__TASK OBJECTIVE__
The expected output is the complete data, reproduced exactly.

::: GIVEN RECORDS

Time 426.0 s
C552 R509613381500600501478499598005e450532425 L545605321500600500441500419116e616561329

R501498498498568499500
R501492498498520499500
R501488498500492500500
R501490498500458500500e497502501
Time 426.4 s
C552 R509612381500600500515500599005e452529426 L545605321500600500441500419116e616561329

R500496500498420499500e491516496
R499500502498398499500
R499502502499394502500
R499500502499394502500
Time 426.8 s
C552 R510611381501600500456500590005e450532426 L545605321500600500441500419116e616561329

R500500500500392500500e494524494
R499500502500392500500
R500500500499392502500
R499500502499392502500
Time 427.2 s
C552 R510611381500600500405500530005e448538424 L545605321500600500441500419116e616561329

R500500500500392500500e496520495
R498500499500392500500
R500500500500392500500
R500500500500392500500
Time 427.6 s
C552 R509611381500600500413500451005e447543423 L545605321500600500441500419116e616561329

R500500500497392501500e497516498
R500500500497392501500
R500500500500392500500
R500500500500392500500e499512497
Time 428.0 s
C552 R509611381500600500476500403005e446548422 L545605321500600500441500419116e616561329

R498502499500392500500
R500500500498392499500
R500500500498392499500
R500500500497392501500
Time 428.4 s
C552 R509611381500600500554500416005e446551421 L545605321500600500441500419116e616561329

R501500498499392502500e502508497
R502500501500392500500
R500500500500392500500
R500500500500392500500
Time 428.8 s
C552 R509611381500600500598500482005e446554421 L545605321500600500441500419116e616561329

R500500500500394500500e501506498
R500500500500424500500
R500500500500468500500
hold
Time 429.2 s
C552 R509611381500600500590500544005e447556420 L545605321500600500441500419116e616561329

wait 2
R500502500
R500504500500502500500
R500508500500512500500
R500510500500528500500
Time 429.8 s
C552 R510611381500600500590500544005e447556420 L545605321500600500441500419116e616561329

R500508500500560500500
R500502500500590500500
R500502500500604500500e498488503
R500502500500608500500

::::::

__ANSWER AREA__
Time 426.0 s
C552 R509613381500600501478499598005e450532425 L545605321500600500441500419116e616561329

R501498498498568499500
R501492498498520499500
R501488498500492500500
R501490498500458500500e497502501
Time 426.4 s
C552 R509612381500600500515500599005e452529426 L545605321500600500441500419116e616561329

R500496500498420499500e491516496
R499500502498398499500
R499502502499394502500
R499500502499394502500
Time 426.8 s
C552 R510611381501600500456500590005e450532426 L545605321500600500441500419116e616561329

R500500500500392500500e494524494
R499500502500392500500
R500500500499392502500
R499500502499392502500
Time 427.2 s
C552 R510611381500600500405500530005e448538424 L545605321500600500441500419116e616561329

R500500500500392500500e496520495
R498500499500392500500
R500500500500392500500
R500500500500392500500
Time 427.6 s
C552 R509611381500600500413500451005e447543423 L545605321500600500441500419116e616561329

R500500500497392501500e497516498
R500500500497392501500
R500500500500392500500
R500500500500392500500e499512497
Time 428.0 s
C552 R509611381500600500476500403005e446548422 L545605321500600500441500419116e616561329

R498502499500392500500
R500500500498392499500
R500500500498392499500
R500500500497392501500
Time 428.4 s
C552 R509611381500600500554500416005e446551421 L545605321500600500441500419116e616561329

R501500498499392502500e502508497
R502500501500392500500
R500500500500392500500
R500500500500392500500
Time 428.8 s
C552 R509611381500600500598500482005e446554421 L545605321500600500441500419116e616561329

R500500500500394500500e501506498
R500500500500424500500
R500500500500468500500
hold
Time 429.2 s
C552 R509611381500600500590500544005e447556420 L545605321500600500441500419116e616561329

wait 2
R500502500
R500504500500502500500
R500508500500512500500
R500510500500528500500
Time 429.8 s
C552 R510611381500600500590500544005e447556420 L545605321500600500441500419116e616561329

R500508500500560500500
R500502500500590500500
R500502500500604500500e498488503
R500502500500608500500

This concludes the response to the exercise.